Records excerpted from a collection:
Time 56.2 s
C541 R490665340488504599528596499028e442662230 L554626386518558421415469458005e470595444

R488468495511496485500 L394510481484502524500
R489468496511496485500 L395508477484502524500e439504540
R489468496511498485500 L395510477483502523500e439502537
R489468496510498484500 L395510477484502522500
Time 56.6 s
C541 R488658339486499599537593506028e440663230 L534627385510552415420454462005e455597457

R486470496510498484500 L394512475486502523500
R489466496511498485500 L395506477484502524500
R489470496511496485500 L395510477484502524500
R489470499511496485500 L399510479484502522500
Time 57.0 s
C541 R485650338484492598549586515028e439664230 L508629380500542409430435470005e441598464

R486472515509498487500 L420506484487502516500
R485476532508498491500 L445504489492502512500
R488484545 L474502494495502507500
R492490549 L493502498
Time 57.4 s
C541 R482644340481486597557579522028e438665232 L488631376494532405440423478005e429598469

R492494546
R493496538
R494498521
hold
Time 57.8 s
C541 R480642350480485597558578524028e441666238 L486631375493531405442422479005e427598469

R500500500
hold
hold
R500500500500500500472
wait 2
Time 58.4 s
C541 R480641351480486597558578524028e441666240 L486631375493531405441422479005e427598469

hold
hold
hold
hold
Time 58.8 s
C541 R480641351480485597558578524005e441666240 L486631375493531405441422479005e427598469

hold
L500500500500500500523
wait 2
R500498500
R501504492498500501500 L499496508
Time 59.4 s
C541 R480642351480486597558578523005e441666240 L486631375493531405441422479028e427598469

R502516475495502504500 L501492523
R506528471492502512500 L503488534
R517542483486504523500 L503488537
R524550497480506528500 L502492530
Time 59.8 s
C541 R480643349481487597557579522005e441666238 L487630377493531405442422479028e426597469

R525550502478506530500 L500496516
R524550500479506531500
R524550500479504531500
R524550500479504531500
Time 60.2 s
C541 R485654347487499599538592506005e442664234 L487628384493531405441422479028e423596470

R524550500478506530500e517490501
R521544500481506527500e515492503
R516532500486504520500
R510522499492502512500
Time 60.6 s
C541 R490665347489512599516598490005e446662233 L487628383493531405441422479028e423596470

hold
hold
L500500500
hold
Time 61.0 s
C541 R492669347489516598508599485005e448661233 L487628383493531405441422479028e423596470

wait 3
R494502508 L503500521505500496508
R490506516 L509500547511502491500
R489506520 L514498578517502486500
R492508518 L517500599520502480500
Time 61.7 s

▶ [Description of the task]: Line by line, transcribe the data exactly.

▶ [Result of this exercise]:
Time 56.2 s
C541 R490665340488504599528596499028e442662230 L554626386518558421415469458005e470595444

R488468495511496485500 L394510481484502524500
R489468496511496485500 L395508477484502524500e439504540
R489468496511498485500 L395510477483502523500e439502537
R489468496510498484500 L395510477484502522500
Time 56.6 s
C541 R488658339486499599537593506028e440663230 L534627385510552415420454462005e455597457

R486470496510498484500 L394512475486502523500
R489466496511498485500 L395506477484502524500
R489470496511496485500 L395510477484502524500
R489470499511496485500 L399510479484502522500
Time 57.0 s
C541 R485650338484492598549586515028e439664230 L508629380500542409430435470005e441598464

R486472515509498487500 L420506484487502516500
R485476532508498491500 L445504489492502512500
R488484545 L474502494495502507500
R492490549 L493502498
Time 57.4 s
C541 R482644340481486597557579522028e438665232 L488631376494532405440423478005e429598469

R492494546
R493496538
R494498521
hold
Time 57.8 s
C541 R480642350480485597558578524028e441666238 L486631375493531405442422479005e427598469

R500500500
hold
hold
R500500500500500500472
wait 2
Time 58.4 s
C541 R480641351480486597558578524028e441666240 L486631375493531405441422479005e427598469

hold
hold
hold
hold
Time 58.8 s
C541 R480641351480485597558578524005e441666240 L486631375493531405441422479005e427598469

hold
L500500500500500500523
wait 2
R500498500
R501504492498500501500 L499496508
Time 59.4 s
C541 R480642351480486597558578523005e441666240 L486631375493531405441422479028e427598469

R502516475495502504500 L501492523
R506528471492502512500 L503488534
R517542483486504523500 L503488537
R524550497480506528500 L502492530
Time 59.8 s
C541 R480643349481487597557579522005e441666238 L487630377493531405442422479028e426597469

R525550502478506530500 L500496516
R524550500479506531500
R524550500479504531500
R524550500479504531500
Time 60.2 s
C541 R485654347487499599538592506005e442664234 L487628384493531405441422479028e423596470

R524550500478506530500e517490501
R521544500481506527500e515492503
R516532500486504520500
R510522499492502512500
Time 60.6 s
C541 R490665347489512599516598490005e446662233 L487628383493531405441422479028e423596470

hold
hold
L500500500
hold
Time 61.0 s
C541 R492669347489516598508599485005e448661233 L487628383493531405441422479028e423596470

wait 3
R494502508 L503500521505500496508
R490506516 L509500547511502491500
R489506520 L514498578517502486500
R492508518 L517500599520502480500
Time 61.7 s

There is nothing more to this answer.